Since the description of minute bodies found in a piece of cork by Robert Hooke in 1665, both our scientific knowledge and technical abilities have increased enormously. As techniques have become more accurate and intricate, so has our understanding of biological processes and structures. Technological advances in the field of imaging have resulted in the identification of cell structures, such as the mitochondria and nuclei, and the discovery of different levels of cellular complexity. In 1967, Peter Wolf visualised platelet dust in fresh platelet-free blood plasma using an electron microscope; thus, a mammalian vesicle-like structure was described for the first time. Gradually, these vesicles were characterised in more detail.

Nowadays, these secreted vesicles are extensively reported and widely known as extracellular vesicles (EVs).
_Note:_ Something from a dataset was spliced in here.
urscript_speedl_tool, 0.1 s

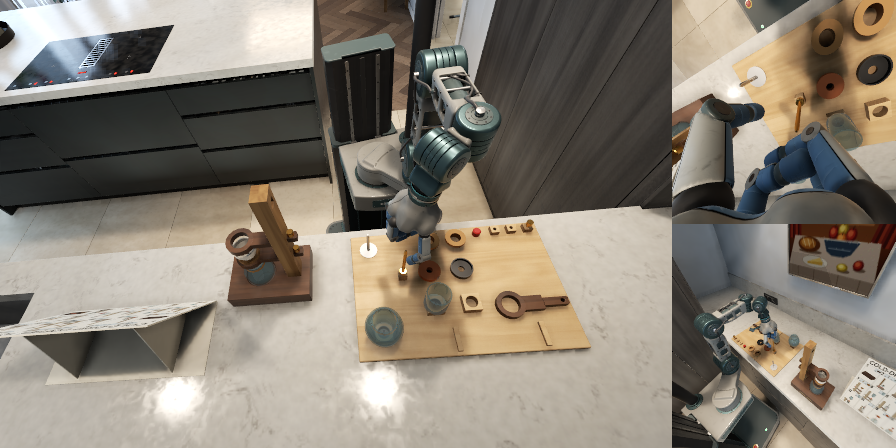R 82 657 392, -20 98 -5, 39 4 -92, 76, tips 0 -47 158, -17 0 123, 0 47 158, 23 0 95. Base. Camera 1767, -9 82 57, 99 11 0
EVs are heterogeneous, nano- to micrometre-sized, bilayer lipid containers secreted by most cell types. They are multi-purpose carriers that can contain a wide variety of cargos such as lipids, proteins, metabolites, sugars, RNA (mRNA, miRNA, siRNA) and even DNA. In mammals, EVs have been found in body fluids like plasma, urine, saliva, breast milk and seminal fluid, among others.
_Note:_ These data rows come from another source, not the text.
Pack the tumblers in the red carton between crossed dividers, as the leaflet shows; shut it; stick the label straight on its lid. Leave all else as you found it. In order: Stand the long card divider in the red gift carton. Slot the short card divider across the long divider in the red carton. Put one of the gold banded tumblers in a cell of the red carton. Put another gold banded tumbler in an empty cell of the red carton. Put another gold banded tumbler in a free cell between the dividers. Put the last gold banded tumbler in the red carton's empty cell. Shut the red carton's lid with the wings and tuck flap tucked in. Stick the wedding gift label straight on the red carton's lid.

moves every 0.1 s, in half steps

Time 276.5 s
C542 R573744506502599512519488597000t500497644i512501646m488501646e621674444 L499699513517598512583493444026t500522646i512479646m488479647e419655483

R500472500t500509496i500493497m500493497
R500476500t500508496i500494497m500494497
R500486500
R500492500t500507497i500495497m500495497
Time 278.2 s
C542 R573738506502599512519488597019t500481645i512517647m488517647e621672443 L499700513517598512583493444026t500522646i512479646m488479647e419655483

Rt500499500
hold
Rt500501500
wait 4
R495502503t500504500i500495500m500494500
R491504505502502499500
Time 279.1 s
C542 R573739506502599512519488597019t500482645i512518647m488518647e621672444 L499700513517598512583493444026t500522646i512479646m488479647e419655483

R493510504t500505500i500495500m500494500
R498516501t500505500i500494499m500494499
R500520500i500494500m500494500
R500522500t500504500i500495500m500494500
EVs play a key role in pathophysiological processes, however, the heterogeneity of their structure and composition hinders their application in medical diagnosis and therapies. This diversity makes it difficult to establish their exact physiological roles, and the functions and composition of different EV (sub)populations. Ensemble averaging approaches currently employed for EV characterisation, such as Western blotting or “omics” technologies, tend to obscure rather than reveal these heterogeneities. We describe the contributions of these recent technological advances to the characterisation and phenotyping of EVs, examination of the role of EVs in cell–to–cell communication pathways and the identification and validation of EVs as disease biomarkers. Finally, we discuss the potential of innovative single-vesicle imaging and analysis methodologies using microfluidic devices, which promise to deliver rapid and effective basic and practical applications for minimally invasive prognosis systems.

Picture caption:
Schematic overview of the main single-vesicle analysis techniques discussed in this review. Data visualization and single-vesicle interpretation are depicted.

Original publication:
Bordanaba-Florit, G., Royo, F., Kruglik, S.G. et al. Using single-vesicle technologies to unravel the heterogeneity of extracellular vesicles. Nat Protoc (2021).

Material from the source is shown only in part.